この1年は新型コロナウイルスの感染拡大によって、大人だけでなく子どもまでも積み重ねてきた日常を喪失し、これまでの経験が通用しない、これからの見通しも立たない、ある意味、今朝の旧約聖書箇所の背景でもあったバビロン捕囚にも似た事態に翻弄され続けた1年でした。その中で、何とか新しい生活様式に慣れ、臨機応変に対応できた人ばかりでなく、ほとんどの人は育んできた関係や経験の中断を余儀なくされて疲弊し、途方と悲嘆に暮れた1年だったと拝察します。過ぎ去った日々を懐かしんでは、思い通りにならない今の状況への不満、あの時、ああするべきではなかった、ああしていればよかったのかという後悔、人と直に会うことが憚られる中で、悶々と募っては心を窒息させるような思い込みに覆い塞がれて、まるで鍵のかけられた暗い部屋から出られなくなってしまったかのような不安の1年でした。しかし、そんな、わたしたちの置かれた日常の真ん中に主イエスが立たれて「あなたがたに平和があるように」と宣言してくださっているご様子を、このイースターの朝に思い起こすのです。

 

今朝は私たち東所沢教会の創立36周年の節目でもありますが、初代牧師・山下萬里先生が、伝道・牧会に献げられたご自身の人生の終焉に際して「わたしはインマヌエル・神がわたしとともにいてくださるというのが福音であると信じています」と端的に遺言されたことをも思い起こします。まだまだ新型コロナウイルスの感染拡大は広がっており、その影響は避けられませんが、私たちを兄弟と呼び、友とまで呼んでくださる主イエスは、私たちが主イエスを感じられない時も、主イエスに相応しくないと主イエスを避ける時も、これまで同様、これからも、世の終わりまで、いつも私たちと共におられます。新しく始まった2021年度、不安も恐れも、期待も願いも、全て、この十字架と復活の主イエスにすべてを委ね、私たちに新しい心を与え、新しい霊を置き、新しい命に生かしてくださる主イエスに満たされて、キリスト教最古にして最大の節目であるイースターの礼拝から、キリストの使者として、主イエスを証する日常の現場に送り出されてまいりたいのであります。

 

説教後の祈祷

主イエス・キリストの父なる神さま、御名をあがめます。天において御心が行われておりますように、地上に、私たちの間に御国が来ますように。キリスト教最古にして最大の節目であるイースターの恵みを感謝します。
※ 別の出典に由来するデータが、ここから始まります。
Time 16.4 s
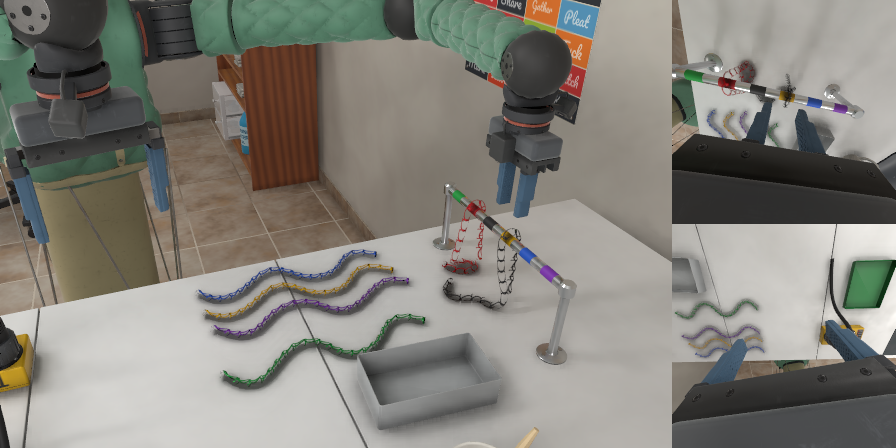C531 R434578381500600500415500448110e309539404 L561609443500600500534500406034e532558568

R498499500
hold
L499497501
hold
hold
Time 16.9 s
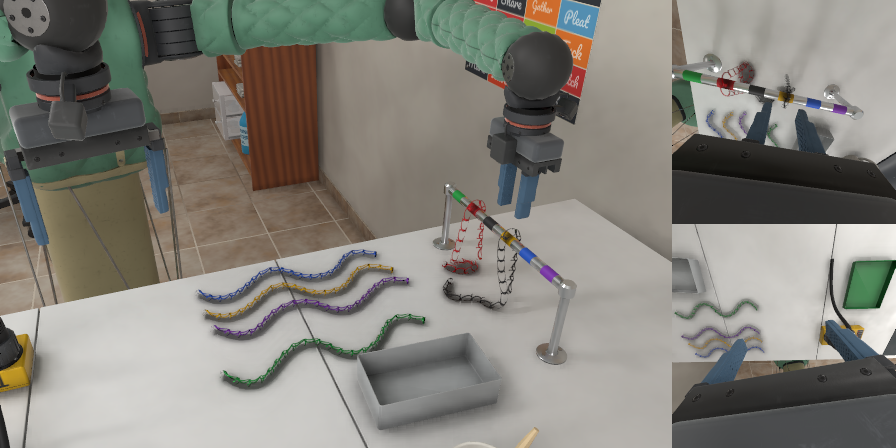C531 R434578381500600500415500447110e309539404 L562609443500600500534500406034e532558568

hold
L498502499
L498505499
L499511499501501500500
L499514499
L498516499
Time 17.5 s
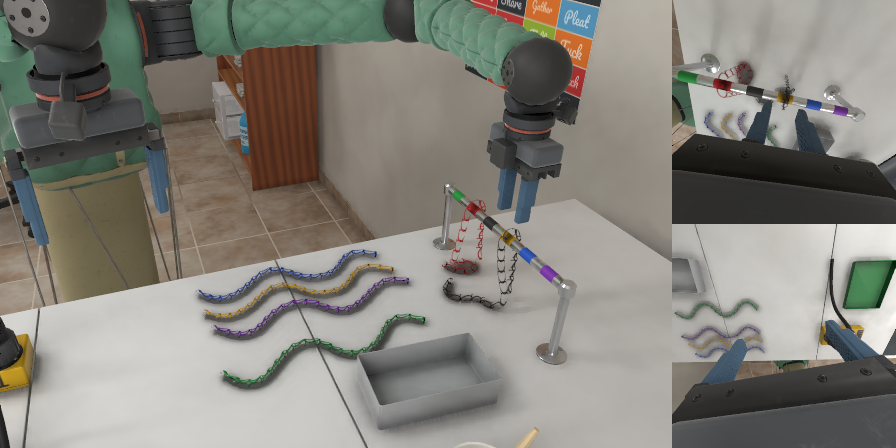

どうか、私たちに新しい心を与え、新しい霊を置き、新しい命に生かしてくださる主イエスの愛と真実で、私たちを満たしていてください。私たちと出会う人々が、私たちの日常の生き方の中に、主イエスを感じることができますように。キリストの体である教会に結ばれ、キリストの身体の一部分とされている私たちを、いつでも、どこでも、十字架の死から復活された主イエスの命で満たし、キリストの名を冠するにふさわしい主イエスの弟子・キリスト者として整え、御国の御用にお用いください。主イエス・キリストの御名によって祈ります。アーメン。